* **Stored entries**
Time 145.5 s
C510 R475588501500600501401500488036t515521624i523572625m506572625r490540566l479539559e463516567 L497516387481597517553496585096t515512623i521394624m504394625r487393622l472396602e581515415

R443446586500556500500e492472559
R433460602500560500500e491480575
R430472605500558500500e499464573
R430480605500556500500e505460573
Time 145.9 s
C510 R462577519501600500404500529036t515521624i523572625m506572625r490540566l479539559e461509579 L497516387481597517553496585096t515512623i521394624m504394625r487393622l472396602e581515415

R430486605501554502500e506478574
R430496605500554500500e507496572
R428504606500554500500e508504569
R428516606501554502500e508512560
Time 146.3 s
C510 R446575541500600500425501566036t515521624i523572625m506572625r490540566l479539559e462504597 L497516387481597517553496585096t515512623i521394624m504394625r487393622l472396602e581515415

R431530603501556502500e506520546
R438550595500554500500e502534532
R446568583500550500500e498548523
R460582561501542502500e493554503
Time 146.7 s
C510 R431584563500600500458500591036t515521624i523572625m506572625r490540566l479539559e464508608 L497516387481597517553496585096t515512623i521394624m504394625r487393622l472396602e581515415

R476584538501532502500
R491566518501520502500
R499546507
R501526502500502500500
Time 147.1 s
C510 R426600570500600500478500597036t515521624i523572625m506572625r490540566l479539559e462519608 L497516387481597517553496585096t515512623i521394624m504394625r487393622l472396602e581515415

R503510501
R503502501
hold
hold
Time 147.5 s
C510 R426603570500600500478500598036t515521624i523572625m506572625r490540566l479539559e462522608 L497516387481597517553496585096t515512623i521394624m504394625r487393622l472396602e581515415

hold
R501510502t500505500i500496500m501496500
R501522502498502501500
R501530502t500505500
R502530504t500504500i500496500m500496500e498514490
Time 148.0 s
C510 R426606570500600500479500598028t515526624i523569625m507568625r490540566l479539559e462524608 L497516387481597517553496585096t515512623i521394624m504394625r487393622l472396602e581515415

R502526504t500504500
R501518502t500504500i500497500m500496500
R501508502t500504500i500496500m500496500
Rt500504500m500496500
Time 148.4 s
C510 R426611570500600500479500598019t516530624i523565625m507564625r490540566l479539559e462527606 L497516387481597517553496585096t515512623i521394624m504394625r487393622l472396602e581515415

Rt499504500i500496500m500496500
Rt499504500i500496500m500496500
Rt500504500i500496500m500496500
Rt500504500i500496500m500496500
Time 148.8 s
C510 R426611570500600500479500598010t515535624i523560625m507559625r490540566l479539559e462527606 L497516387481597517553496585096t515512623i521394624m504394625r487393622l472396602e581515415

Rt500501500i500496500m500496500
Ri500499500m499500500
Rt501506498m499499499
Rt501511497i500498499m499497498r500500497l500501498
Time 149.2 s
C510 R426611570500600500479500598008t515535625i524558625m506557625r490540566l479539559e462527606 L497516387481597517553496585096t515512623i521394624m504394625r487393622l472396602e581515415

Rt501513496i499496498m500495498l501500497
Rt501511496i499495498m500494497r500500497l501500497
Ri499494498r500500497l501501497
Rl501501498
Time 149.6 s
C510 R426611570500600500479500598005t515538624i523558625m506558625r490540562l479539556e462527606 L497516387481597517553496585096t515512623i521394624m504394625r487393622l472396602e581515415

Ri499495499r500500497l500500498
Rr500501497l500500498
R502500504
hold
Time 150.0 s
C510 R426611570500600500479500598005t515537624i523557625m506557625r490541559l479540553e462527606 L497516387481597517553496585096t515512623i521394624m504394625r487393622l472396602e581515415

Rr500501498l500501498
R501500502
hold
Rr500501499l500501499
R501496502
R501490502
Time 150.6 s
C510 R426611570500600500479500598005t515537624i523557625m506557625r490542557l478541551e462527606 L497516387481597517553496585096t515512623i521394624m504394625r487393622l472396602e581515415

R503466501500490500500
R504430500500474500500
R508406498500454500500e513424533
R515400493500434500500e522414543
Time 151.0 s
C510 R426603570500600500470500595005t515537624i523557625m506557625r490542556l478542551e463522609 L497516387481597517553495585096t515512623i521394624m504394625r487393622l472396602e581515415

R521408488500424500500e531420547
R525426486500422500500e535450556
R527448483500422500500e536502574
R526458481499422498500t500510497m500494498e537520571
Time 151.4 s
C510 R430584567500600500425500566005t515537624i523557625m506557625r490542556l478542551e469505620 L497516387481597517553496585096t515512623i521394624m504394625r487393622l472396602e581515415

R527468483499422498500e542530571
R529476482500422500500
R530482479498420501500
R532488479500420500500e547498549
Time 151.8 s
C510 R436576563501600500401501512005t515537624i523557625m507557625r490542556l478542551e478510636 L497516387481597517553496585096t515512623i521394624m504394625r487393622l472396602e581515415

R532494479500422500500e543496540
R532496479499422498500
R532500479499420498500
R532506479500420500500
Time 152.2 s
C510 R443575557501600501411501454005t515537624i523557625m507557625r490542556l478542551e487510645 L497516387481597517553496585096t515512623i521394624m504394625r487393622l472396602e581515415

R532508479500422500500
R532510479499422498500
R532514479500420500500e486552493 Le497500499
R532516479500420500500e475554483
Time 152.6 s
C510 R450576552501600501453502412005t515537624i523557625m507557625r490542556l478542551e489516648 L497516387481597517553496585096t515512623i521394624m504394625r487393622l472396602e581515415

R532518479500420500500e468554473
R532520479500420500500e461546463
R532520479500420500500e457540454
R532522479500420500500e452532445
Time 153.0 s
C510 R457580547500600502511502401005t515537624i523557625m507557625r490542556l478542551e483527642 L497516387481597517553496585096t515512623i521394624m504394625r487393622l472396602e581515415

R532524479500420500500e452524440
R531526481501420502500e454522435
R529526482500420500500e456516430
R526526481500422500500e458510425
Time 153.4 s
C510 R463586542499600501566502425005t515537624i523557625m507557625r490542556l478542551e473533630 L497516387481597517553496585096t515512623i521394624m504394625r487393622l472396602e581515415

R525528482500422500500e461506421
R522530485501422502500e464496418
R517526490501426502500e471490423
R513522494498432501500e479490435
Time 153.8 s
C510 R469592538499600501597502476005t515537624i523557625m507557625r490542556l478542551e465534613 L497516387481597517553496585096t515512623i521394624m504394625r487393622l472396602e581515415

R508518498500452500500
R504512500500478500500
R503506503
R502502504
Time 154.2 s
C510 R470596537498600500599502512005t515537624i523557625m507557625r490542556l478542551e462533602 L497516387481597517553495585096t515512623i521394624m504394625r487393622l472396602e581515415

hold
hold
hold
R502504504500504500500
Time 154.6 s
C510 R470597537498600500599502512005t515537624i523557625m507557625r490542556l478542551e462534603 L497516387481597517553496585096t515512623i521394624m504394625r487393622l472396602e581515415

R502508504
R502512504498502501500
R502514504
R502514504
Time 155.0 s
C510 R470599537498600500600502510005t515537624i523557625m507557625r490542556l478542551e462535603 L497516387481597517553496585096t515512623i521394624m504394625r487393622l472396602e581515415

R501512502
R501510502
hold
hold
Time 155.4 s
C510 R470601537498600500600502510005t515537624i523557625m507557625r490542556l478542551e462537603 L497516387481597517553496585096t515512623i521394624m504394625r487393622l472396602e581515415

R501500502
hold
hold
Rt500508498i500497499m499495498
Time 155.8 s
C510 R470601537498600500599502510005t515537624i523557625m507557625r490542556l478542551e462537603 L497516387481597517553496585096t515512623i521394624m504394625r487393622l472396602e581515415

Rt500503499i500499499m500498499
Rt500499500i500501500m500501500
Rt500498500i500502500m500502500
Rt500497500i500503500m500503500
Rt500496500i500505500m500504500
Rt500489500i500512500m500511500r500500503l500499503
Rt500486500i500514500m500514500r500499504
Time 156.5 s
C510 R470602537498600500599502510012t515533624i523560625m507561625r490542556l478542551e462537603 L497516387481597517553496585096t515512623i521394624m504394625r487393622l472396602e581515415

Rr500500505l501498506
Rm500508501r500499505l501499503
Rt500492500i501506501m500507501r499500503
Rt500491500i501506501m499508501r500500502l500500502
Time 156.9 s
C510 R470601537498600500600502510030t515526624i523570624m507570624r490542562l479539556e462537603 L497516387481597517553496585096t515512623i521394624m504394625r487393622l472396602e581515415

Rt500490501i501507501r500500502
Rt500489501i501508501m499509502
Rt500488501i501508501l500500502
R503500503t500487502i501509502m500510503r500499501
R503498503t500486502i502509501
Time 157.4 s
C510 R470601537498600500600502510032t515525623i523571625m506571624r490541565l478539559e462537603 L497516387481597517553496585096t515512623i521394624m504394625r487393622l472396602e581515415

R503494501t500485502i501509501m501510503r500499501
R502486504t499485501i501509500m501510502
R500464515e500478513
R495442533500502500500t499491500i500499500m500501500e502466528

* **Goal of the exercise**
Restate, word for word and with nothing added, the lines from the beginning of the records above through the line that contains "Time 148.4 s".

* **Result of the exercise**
Time 145.5 s
C510 R475588501500600501401500488036t515521624i523572625m506572625r490540566l479539559e463516567 L497516387481597517553496585096t515512623i521394624m504394625r487393622l472396602e581515415

R443446586500556500500e492472559
R433460602500560500500e491480575
R430472605500558500500e499464573
R430480605500556500500e505460573
Time 145.9 s
C510 R462577519501600500404500529036t515521624i523572625m506572625r490540566l479539559e461509579 L497516387481597517553496585096t515512623i521394624m504394625r487393622l472396602e581515415

R430486605501554502500e506478574
R430496605500554500500e507496572
R428504606500554500500e508504569
R428516606501554502500e508512560
Time 146.3 s
C510 R446575541500600500425501566036t515521624i523572625m506572625r490540566l479539559e462504597 L497516387481597517553496585096t515512623i521394624m504394625r487393622l472396602e581515415

R431530603501556502500e506520546
R438550595500554500500e502534532
R446568583500550500500e498548523
R460582561501542502500e493554503
Time 146.7 s
C510 R431584563500600500458500591036t515521624i523572625m506572625r490540566l479539559e464508608 L497516387481597517553496585096t515512623i521394624m504394625r487393622l472396602e581515415

R476584538501532502500
R491566518501520502500
R499546507
R501526502500502500500
Time 147.1 s
C510 R426600570500600500478500597036t515521624i523572625m506572625r490540566l479539559e462519608 L497516387481597517553496585096t515512623i521394624m504394625r487393622l472396602e581515415

R503510501
R503502501
hold
hold
Time 147.5 s
C510 R426603570500600500478500598036t515521624i523572625m506572625r490540566l479539559e462522608 L497516387481597517553496585096t515512623i521394624m504394625r487393622l472396602e581515415

hold
R501510502t500505500i500496500m501496500
R501522502498502501500
R501530502t500505500
R502530504t500504500i500496500m500496500e498514490
Time 148.0 s
C510 R426606570500600500479500598028t515526624i523569625m507568625r490540566l479539559e462524608 L497516387481597517553496585096t515512623i521394624m504394625r487393622l472396602e581515415

R502526504t500504500
R501518502t500504500i500497500m500496500
R501508502t500504500i500496500m500496500
Rt500504500m500496500
Time 148.4 s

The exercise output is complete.